The message is in stark contrast to Trump's unsupported claims of fraud and widespread problems that he insists could affect vote totals.

It is unclear whether his refusal to acknowledge Joe Biden's victory is childish petulance, an attempt to muddy the waters over the election process and fire up his base, an effort to secure funding for future campaigns, part of a serious attempt to mount some kind of political or constitutional coup to overturn the result -- or a combination of some or all of these factors.

Although voting continues in some states, most ballots have been tallied and Biden is widely projected to have passed the 270 electoral college votes needed to secure the White House.

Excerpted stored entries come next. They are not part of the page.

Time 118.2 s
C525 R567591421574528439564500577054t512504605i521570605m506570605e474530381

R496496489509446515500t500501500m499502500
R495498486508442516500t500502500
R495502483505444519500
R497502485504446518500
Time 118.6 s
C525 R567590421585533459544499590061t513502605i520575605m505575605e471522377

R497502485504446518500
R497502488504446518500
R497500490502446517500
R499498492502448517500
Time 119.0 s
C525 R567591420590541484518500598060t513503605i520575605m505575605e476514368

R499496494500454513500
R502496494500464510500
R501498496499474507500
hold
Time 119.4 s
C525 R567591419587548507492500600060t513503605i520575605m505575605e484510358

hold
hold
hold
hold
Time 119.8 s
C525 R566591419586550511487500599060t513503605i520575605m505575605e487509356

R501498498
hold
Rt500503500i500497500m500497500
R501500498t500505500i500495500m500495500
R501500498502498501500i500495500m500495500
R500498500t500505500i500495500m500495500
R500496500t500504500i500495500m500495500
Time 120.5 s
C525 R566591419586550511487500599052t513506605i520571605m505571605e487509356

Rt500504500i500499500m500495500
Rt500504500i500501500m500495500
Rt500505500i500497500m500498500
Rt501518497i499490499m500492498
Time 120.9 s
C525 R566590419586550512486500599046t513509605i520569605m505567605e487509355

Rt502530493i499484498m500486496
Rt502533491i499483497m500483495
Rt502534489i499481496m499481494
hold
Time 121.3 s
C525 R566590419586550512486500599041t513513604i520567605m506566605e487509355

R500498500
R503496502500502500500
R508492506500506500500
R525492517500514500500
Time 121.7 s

The issues Trump’s campaign and its allies have pointed to are typical in every election: problems with signatures, secrecy envelopes and postmarks on mail-in ballots, as well as the potential for a small number of ballots miscast or lost. With Democrat Joe Biden leading Trump by wide margins in key battleground states, none of those issues would have any impact on the outcome of the election.

Former President Barack Obama has hit out at senior Republicans for playing along with Donald Trump's baseless claims of fraud, saying they should "know better" and accusing them of going down a "dangerous path" of helping to de-legitimise democracy.

A small number of Republicans have distanced themselves from the outgoing president's stance, backing calls for Joe Biden to be given access to US security briefings and accepting there should be moves towards a smooth transition of power. But the majority have not acknowledged the president-elect's victory.